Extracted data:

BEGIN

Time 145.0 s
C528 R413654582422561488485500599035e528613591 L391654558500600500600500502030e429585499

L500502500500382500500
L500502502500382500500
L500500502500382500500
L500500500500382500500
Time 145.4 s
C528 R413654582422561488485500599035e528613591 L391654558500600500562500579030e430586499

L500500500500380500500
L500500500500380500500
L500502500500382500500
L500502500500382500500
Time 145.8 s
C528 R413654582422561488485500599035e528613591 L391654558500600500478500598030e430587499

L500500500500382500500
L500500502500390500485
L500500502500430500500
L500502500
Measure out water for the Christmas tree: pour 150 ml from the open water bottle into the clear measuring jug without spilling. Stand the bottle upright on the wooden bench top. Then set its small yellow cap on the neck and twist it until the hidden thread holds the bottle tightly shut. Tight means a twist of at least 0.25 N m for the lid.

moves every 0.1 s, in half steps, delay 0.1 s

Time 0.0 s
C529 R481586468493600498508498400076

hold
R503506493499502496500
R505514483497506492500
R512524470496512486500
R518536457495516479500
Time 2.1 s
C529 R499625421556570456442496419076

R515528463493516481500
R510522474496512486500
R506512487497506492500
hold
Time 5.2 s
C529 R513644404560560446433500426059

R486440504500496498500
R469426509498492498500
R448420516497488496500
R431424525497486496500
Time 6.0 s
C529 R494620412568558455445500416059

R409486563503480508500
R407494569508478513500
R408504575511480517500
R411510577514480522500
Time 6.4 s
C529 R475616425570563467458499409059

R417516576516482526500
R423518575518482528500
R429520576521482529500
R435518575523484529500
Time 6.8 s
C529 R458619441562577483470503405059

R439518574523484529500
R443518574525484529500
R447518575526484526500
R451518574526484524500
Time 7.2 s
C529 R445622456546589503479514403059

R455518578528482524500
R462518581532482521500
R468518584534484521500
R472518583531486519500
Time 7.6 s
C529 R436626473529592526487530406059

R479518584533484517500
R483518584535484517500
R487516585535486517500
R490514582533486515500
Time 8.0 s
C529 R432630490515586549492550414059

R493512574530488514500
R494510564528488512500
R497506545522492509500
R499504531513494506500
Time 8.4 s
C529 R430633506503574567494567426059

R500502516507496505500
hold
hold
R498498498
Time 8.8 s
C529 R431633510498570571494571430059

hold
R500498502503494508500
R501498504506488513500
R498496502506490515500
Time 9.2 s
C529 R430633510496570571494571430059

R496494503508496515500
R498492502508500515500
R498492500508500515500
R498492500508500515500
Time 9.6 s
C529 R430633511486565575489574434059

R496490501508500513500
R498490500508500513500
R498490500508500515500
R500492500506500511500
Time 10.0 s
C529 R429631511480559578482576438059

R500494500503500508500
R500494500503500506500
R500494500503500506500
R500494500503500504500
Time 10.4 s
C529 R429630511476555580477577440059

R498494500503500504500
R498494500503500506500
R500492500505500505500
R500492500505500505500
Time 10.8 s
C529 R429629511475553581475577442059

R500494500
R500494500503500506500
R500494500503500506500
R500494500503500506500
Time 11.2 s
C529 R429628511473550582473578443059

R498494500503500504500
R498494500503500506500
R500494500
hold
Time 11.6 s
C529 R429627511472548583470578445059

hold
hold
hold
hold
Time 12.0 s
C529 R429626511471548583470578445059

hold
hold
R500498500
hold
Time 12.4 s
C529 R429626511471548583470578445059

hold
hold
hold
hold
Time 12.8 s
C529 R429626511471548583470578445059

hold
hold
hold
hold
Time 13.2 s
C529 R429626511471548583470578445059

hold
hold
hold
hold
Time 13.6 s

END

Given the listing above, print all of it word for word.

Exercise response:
Time 145.0 s
C528 R413654582422561488485500599035e528613591 L391654558500600500600500502030e429585499

L500502500500382500500
L500502502500382500500
L500500502500382500500
L500500500500382500500
Time 145.4 s
C528 R413654582422561488485500599035e528613591 L391654558500600500562500579030e430586499

L500500500500380500500
L500500500500380500500
L500502500500382500500
L500502500500382500500
Time 145.8 s
C528 R413654582422561488485500599035e528613591 L391654558500600500478500598030e430587499

L500500500500382500500
L500500502500390500485
L500500502500430500500
L500502500
Measure out water for the Christmas tree: pour 150 ml from the open water bottle into the clear measuring jug without spilling. Stand the bottle upright on the wooden bench top. Then set its small yellow cap on the neck and twist it until the hidden thread holds the bottle tightly shut. Tight means a twist of at least 0.25 N m for the lid.

moves every 0.1 s, in half steps, delay 0.1 s

Time 0.0 s
C529 R481586468493600498508498400076

hold
R503506493499502496500
R505514483497506492500
R512524470496512486500
R518536457495516479500
Time 2.1 s
C529 R499625421556570456442496419076

R515528463493516481500
R510522474496512486500
R506512487497506492500
hold
Time 5.2 s
C529 R513644404560560446433500426059

R486440504500496498500
R469426509498492498500
R448420516497488496500
R431424525497486496500
Time 6.0 s
C529 R494620412568558455445500416059

R409486563503480508500
R407494569508478513500
R408504575511480517500
R411510577514480522500
Time 6.4 s
C529 R475616425570563467458499409059

R417516576516482526500
R423518575518482528500
R429520576521482529500
R435518575523484529500
Time 6.8 s
C529 R458619441562577483470503405059

R439518574523484529500
R443518574525484529500
R447518575526484526500
R451518574526484524500
Time 7.2 s
C529 R445622456546589503479514403059

R455518578528482524500
R462518581532482521500
R468518584534484521500
R472518583531486519500
Time 7.6 s
C529 R436626473529592526487530406059

R479518584533484517500
R483518584535484517500
R487516585535486517500
R490514582533486515500
Time 8.0 s
C529 R432630490515586549492550414059

R493512574530488514500
R494510564528488512500
R497506545522492509500
R499504531513494506500
Time 8.4 s
C529 R430633506503574567494567426059

R500502516507496505500
hold
hold
R498498498
Time 8.8 s
C529 R431633510498570571494571430059

hold
R500498502503494508500
R501498504506488513500
R498496502506490515500
Time 9.2 s
C529 R430633510496570571494571430059

R496494503508496515500
R498492502508500515500
R498492500508500515500
R498492500508500515500
Time 9.6 s
C529 R430633511486565575489574434059

R496490501508500513500
R498490500508500513500
R498490500508500515500
R500492500506500511500
Time 10.0 s
C529 R429631511480559578482576438059

R500494500503500508500
R500494500503500506500
R500494500503500506500
R500494500503500504500
Time 10.4 s
C529 R429630511476555580477577440059

R498494500503500504500
R498494500503500506500
R500492500505500505500
R500492500505500505500
Time 10.8 s
C529 R429629511475553581475577442059

R500494500
R500494500503500506500
R500494500503500506500
R500494500503500506500
Time 11.2 s
C529 R429628511473550582473578443059

R498494500503500504500
R498494500503500506500
R500494500
hold
Time 11.6 s
C529 R429627511472548583470578445059

hold
hold
hold
hold
Time 12.0 s
C529 R429626511471548583470578445059

hold
hold
R500498500
hold
Time 12.4 s
C529 R429626511471548583470578445059

hold
hold
hold
hold
Time 12.8 s
C529 R429626511471548583470578445059

hold
hold
hold
hold
Time 13.2 s
C529 R429626511471548583470578445059

hold
hold
hold
hold
Time 13.6 s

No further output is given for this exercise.